Now change your shell to sh with the command:
tom@tom-pc $ sh
Then let's prepare our environment for some funny things:
tom@tom-pc $ mkdir -p a/b
tom@tom-pc $ touch a/b/c
tom@tom-pc $ mkdir d && ln -s ../a/b d/e
tom@tom-pc $ cd d/e
tom@tom-pc $ ls
We'll get c, which is under a/b directory. Then, let's get ".." involved:
tom@tom-pc $ ls ..
tom@tom-pc $ cd ../b
Question 13: What happened? Why?
Now you can switch back to your original shell by exit:
tom@tom-pc $ exit
If you repeat the above command sequence, you might get different results, which are dependent on implementation of your shells.

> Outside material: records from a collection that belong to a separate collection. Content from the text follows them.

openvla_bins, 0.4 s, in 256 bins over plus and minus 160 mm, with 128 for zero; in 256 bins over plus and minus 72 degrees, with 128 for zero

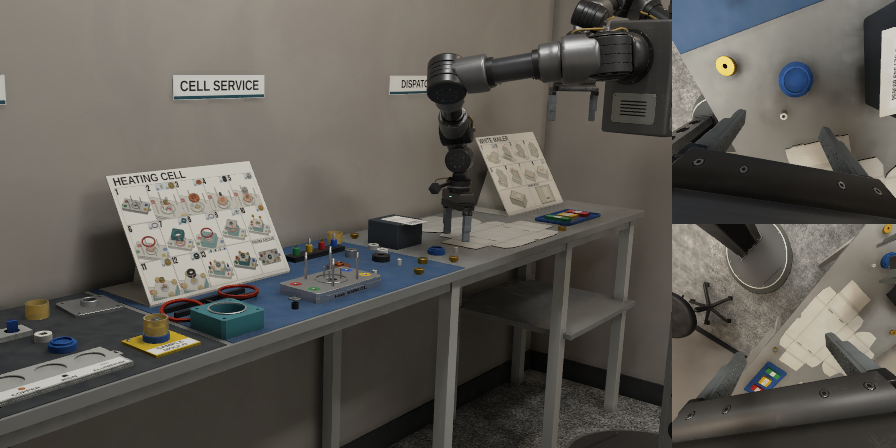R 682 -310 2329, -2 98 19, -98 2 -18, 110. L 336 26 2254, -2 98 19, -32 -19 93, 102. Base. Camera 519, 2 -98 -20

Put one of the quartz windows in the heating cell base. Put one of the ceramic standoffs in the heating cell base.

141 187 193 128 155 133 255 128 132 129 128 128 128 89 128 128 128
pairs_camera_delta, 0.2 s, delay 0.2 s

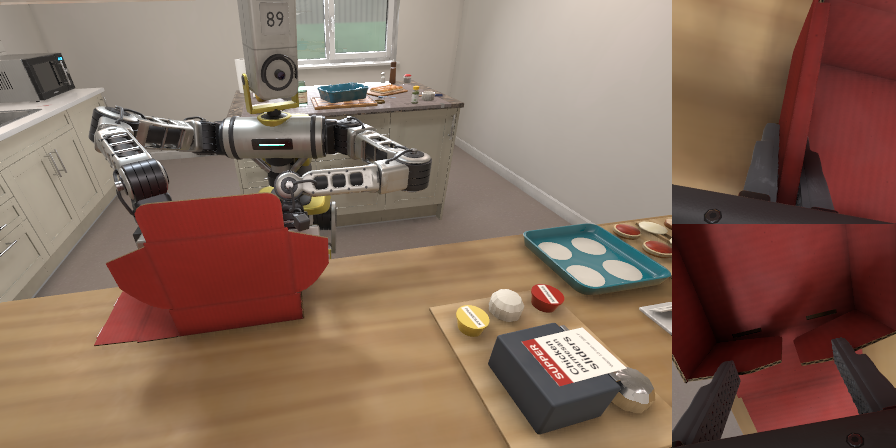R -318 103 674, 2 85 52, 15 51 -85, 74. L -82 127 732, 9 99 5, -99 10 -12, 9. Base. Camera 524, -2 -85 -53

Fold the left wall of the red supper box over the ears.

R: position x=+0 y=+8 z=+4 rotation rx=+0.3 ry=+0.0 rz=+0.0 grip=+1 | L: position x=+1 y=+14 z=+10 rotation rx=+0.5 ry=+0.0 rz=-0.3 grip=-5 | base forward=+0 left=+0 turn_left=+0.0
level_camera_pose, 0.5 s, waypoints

Question 14: How would you change the file system to make this command (cd d/e; cd ../b) actually change to your current working directory (a/b or equally d/e)?
The Search Path
Now, download this to your home directory (commonly known as ~) and change directory to decompressed folder:
tom@tom-pc $ tar -zxf ~/toys.tar.gz
tom@tom-pc $ cd ~/toys
The UNIX shell has a configuration variable named PATH that tells the shell where to look in the file system for programs we type on the command line. You can see your PATH variable with this command:
tom@tom-pc $ echo $PATH
You can configure your shell to search the current working directory by adding '.' to the PATH using these commands:
tom@tom-pc $ export OLDPATH=$PATH
tom@tom-pc $ export PATH=.:$PATH
OK, since everything is well-prepared, we'll do something interesting:
tom@tom-pc $ demo
Oh no, something terrible just happened! Just kidding, the demo program did not actually do anything. Let's drink a cup of coffee to calm down and verify that nothing happened with ls.
tom@tom-pc $ ls -l /
Question 15: What happened to ls? Why isn't it listing files like it did before? (Hint: set your path back to its original state: export PATH=$OLDPATH)
Usually, it is a bad idea of have '.' in your PATH, because it is easy to run the wrong programs by accident. Instead, you can use '.' explicitly to run programs in your working directory like this:
tom@tom-pc $ ./demo
System calls
In this final question we take a quick peek the systems calls that a program issues to the operating systems using the program strace. Run the following command:
tom@tom-pc $ strace ls
strace (you may need to install it from repository of your Linux distributions, e.g.: apt-get install strace) shows all the system calls that ls makes. Look for one of the write systems calls, and answer the following question:
Question 16: What does 1 represent in the first argument of write?
You may have to consult section 3.6 of the Unix paper to answer the question.
For Fun (not required)
Question 17: Chapter 2.5 describes how (in UNIX) a file's inode maps to the file's data blocks using direct pointers and indirect blocks. An alternative strategy, as used in FAT, stores a file's data as a linked list of FAT entries, each corresponding to a block (cluster). Name one advantage and one disadvantage of the linked list strategy.
Question 18: Some shells like bash try to make '..' always work properly, namely, cd d/e; cd ../b will place you in your current directory. Does bash always get this behavior correct?